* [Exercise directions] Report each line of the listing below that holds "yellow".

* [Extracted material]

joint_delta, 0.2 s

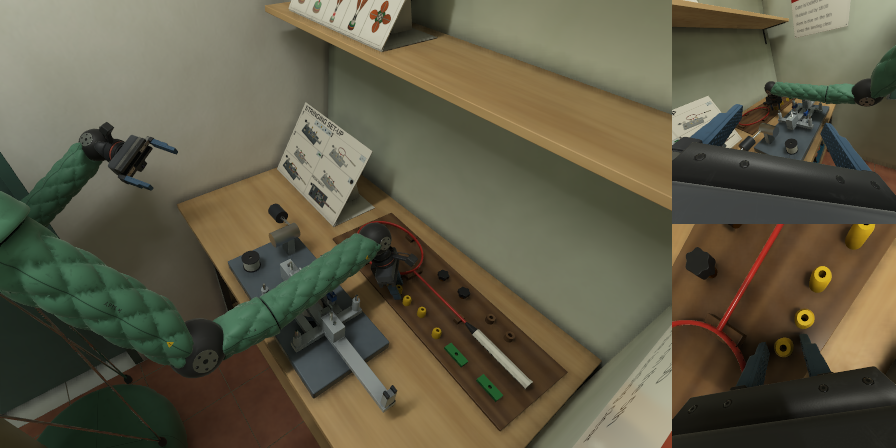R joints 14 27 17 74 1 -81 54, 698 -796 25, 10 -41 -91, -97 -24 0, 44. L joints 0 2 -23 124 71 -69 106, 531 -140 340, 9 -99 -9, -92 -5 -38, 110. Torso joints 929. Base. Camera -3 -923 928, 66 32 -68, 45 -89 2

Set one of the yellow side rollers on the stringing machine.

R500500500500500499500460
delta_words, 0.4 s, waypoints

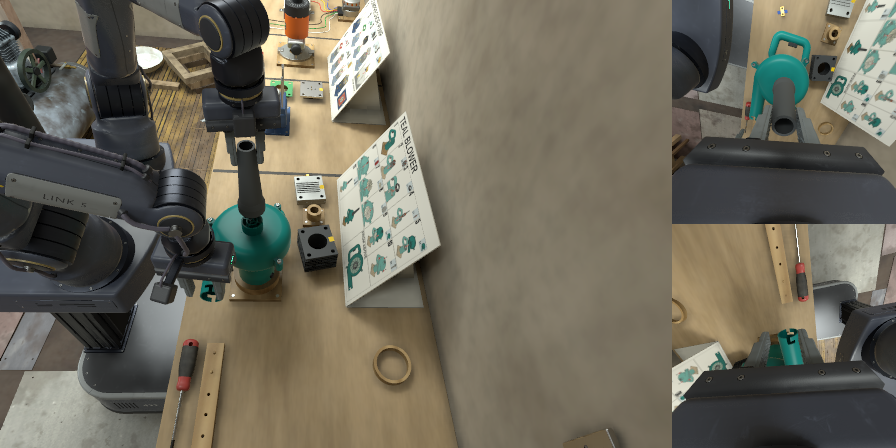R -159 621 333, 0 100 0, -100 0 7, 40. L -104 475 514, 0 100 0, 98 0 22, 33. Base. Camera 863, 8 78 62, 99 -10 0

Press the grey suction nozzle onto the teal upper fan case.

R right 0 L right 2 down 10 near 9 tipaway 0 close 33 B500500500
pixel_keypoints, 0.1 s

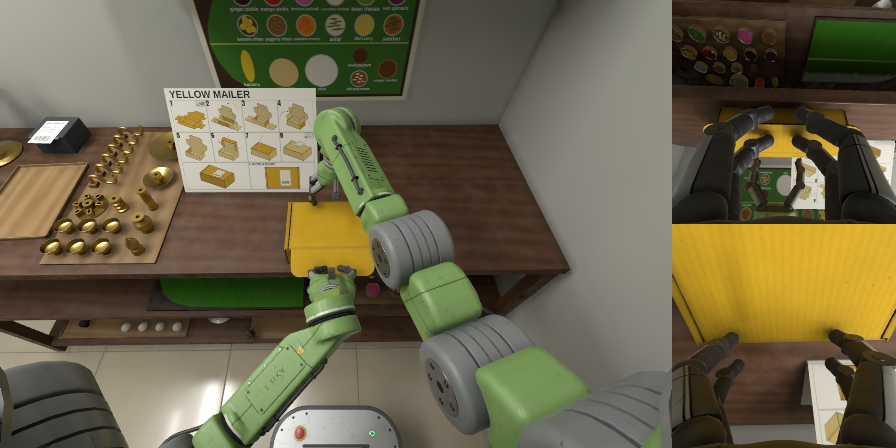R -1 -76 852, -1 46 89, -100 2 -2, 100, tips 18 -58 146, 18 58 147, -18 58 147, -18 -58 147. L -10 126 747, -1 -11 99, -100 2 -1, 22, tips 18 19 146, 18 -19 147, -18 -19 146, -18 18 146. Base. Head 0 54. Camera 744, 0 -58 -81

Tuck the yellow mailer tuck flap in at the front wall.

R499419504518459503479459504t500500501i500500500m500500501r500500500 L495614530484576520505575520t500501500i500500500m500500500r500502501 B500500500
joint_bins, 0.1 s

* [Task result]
Set one of the yellow side rollers on the stringing machine.
Tuck the yellow mailer tuck flap in at the front wall.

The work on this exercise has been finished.